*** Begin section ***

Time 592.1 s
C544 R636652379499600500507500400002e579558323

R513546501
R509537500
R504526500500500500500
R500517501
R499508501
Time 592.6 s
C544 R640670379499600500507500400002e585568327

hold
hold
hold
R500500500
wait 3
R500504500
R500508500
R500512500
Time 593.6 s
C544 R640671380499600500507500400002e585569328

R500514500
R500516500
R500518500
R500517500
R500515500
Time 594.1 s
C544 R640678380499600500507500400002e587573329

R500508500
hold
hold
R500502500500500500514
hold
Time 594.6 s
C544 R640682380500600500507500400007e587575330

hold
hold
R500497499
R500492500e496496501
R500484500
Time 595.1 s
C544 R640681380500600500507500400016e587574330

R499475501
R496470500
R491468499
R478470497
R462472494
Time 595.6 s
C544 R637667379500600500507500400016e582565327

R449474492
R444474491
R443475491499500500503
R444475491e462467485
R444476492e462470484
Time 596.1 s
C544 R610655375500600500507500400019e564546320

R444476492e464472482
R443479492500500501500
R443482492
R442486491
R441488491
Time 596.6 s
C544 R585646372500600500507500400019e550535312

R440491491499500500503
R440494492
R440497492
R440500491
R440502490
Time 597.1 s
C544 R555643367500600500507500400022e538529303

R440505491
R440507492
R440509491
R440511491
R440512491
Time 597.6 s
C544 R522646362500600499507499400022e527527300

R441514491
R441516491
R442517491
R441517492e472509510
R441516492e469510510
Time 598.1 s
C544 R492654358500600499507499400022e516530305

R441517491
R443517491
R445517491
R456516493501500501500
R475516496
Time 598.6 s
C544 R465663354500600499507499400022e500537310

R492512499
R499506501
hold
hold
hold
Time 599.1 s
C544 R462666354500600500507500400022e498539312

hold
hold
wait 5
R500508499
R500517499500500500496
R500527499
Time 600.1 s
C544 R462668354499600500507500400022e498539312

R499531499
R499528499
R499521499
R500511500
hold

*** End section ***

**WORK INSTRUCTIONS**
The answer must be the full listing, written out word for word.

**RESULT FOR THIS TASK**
Time 592.1 s
C544 R636652379499600500507500400002e579558323

R513546501
R509537500
R504526500500500500500
R500517501
R499508501
Time 592.6 s
C544 R640670379499600500507500400002e585568327

hold
hold
hold
R500500500
wait 3
R500504500
R500508500
R500512500
Time 593.6 s
C544 R640671380499600500507500400002e585569328

R500514500
R500516500
R500518500
R500517500
R500515500
Time 594.1 s
C544 R640678380499600500507500400002e587573329

R500508500
hold
hold
R500502500500500500514
hold
Time 594.6 s
C544 R640682380500600500507500400007e587575330

hold
hold
R500497499
R500492500e496496501
R500484500
Time 595.1 s
C544 R640681380500600500507500400016e587574330

R499475501
R496470500
R491468499
R478470497
R462472494
Time 595.6 s
C544 R637667379500600500507500400016e582565327

R449474492
R444474491
R443475491499500500503
R444475491e462467485
R444476492e462470484
Time 596.1 s
C544 R610655375500600500507500400019e564546320

R444476492e464472482
R443479492500500501500
R443482492
R442486491
R441488491
Time 596.6 s
C544 R585646372500600500507500400019e550535312

R440491491499500500503
R440494492
R440497492
R440500491
R440502490
Time 597.1 s
C544 R555643367500600500507500400022e538529303

R440505491
R440507492
R440509491
R440511491
R440512491
Time 597.6 s
C544 R522646362500600499507499400022e527527300

R441514491
R441516491
R442517491
R441517492e472509510
R441516492e469510510
Time 598.1 s
C544 R492654358500600499507499400022e516530305

R441517491
R443517491
R445517491
R456516493501500501500
R475516496
Time 598.6 s
C544 R465663354500600499507499400022e500537310

R492512499
R499506501
hold
hold
hold
Time 599.1 s
C544 R462666354500600500507500400022e498539312

hold
hold
wait 5
R500508499
R500517499500500500496
R500527499
Time 600.1 s
C544 R462668354499600500507500400022e498539312

R499531499
R499528499
R499521499
R500511500
hold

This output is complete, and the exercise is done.